Mobile Phantomschmerzen

Nokia will wieder ein Smartphone bauen

Nokia stellt keine Gummistiefel mehr her, aber auch keine Mobilgeräte. Was bleibt? Eine legendäre Marke, die über eine Reaktivierung nachdenkt.

Von links nach rechts:Nokia 638 (1996), Nokia 2160 EFR (1996), Nokia 5160 (1998), Nokia 6070 (2006)

Für eine historische Sekunde war Nokia das Synonym für Mobiltelefon. Eine Zeitlang galt: Kein Nokia, kein richtiges Handy. Alle anderen Hersteller waren bloße Nachahmer, die dem Weltmarktführer aus Finnland hinterher hechelten. Dieses Nokia existiert nicht mehr.

Stattdessen ist das finnische Unternehmen ein Telekommunikationsausrüster, der keine Endgeräte mehr produziert und der seinen Kartendienst Here verkaufen will. Kurz: Der ehemalige Marktführer ist vom B2C-Markt verschwunden. Zwar wird Nokia nach der Fusion mit Alcatel-Lucent zu den großen B2B-Anbietern gehören, aber es ist eben „nur“ Netzwerkelektronik - das klingt nicht hip.

Komplizierte Rückkehr in den Markt

Das klingt sogar so schlecht, dass die mobile Szene vor allem in Europa Phantomschmerzen empfindet. Denn anders lassen sich die zahlreichen Spekulationen über die Rückkehr von Nokia auf den Smartphone-Markt nicht erklären. Klar, Nokia ist eine Marke, auf die vor allem die Europäer ungerne verzichten wollen, schließlich gibt es ja kaum noch relevante ICT-Unternehmen auf dem Kontinent.

Die ersten Dementis vor ein paar Monaten klangen eher schwach. Trotzdem ließ sich das kleine Flämmchen in der Gerüchteküche nicht mehr austreten. Von heute aus gesehen sind solche Mutmaßungen auch eher schlecht, denn eine Rückkehr in das alte Business sollte Nokia besser im Stillen planen, denn Vorschusslorbeeren wären Gift für den erneuten Markteintritt.

Kurz und gut: Nokia will wieder zurück in den Smartphone-Markt, kann dies aber erst im letzten Quartal des nächsten Jahres machen, weil es durch den Verkauf der Gerätesparte an Microsoft noch eine Zeit vertraglich gebunden ist: Konkurrenzausschluss.

In einer Pressemitteilung erklärt Robert Morlino, der Pressesprecher von Nokia Technologies, ausführlich, wie sich Nokia die Rückkehr in den Smartphone-Markt vorstellt. „Es ist kompliziert“, meint er zu Beginn. Denn Nokia hat durch den Verkauf an Microsoft weder Kapazitäten im Bereich der Herstellung, noch des Marketings und auch nicht des Vertriebs.

Lizenzierung der Marke an einen Partner

Das finnische Unternehmen muss also einen anderen Weg gehen, den der Lizenzierung des Markennamens an einen Hersteller. Im Moment ist Nokia wohl dabei, einen Partner zu suchen, der für Herstellung, Vertrieb, Marketing und den Kunden-Support zuständig ist.

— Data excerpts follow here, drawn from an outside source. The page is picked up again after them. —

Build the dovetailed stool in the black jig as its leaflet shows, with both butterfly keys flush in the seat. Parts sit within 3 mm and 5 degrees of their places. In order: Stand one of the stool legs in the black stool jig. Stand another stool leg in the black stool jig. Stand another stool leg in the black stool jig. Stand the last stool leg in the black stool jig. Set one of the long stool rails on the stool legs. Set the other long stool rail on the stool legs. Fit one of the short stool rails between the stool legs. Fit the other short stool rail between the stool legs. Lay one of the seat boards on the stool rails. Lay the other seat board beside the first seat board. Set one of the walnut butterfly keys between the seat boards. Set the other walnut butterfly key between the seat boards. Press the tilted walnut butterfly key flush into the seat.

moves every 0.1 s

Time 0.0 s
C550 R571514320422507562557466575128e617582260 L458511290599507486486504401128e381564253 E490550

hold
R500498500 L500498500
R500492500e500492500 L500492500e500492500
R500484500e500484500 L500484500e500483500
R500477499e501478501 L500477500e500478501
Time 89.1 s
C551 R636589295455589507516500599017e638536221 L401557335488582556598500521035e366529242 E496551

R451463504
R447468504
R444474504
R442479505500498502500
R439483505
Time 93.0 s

Sobald ein solcher Partner gefunden ist, will Nokia an das technische und optische Design eines entsprechenden Gerätes gehen, sodass es zur Marke Nokia passt. So ist das Unternehmen bereits im Tablet-Markt vorgegangen, der nicht unter den Konkurrenzausschluss fällt.

Allerdings ist das solide wirkende Nokia N1 mit Android 5.0 und dem hauseigenen Z Launcher lediglich in den beiden chinesischen Märkten erschienen. Das zukünftige Nokia-Smartphone wird sicher ein aktuelles Android erhalten und ebenfalls mit dem Z Launcher ausgerüstet.

Darüber hinaus muss es wirklich gut sein, um als echtes Nokia-Smartphone zu gelten. Die alten Fans der Marke unken schon, dass es lediglich darum gehen könnte, die letzten Euro-Tropfen aus der Zitrone heraus zu pressen. Das wäre sicherlich der endgültige Tod des Nokia-Brands. Doch die Strategie kann auch aufgehen und zu einer Revitalisierung der Marke führen.

Denn mit Auftragsfertigung arbeiten ohnehin die meisten Smartphone-Hersteller, lediglich Entwicklung, Marketing und Vertrieb sind normalerweise noch mit der eigentlichen Marke verknüpft. Das beste Beispiel ist Apple, das neben der Entwicklung der Geräte lediglich zwei Hauptaufgaben hat: Fertigungsaufträge verteilen und Geld einsammeln.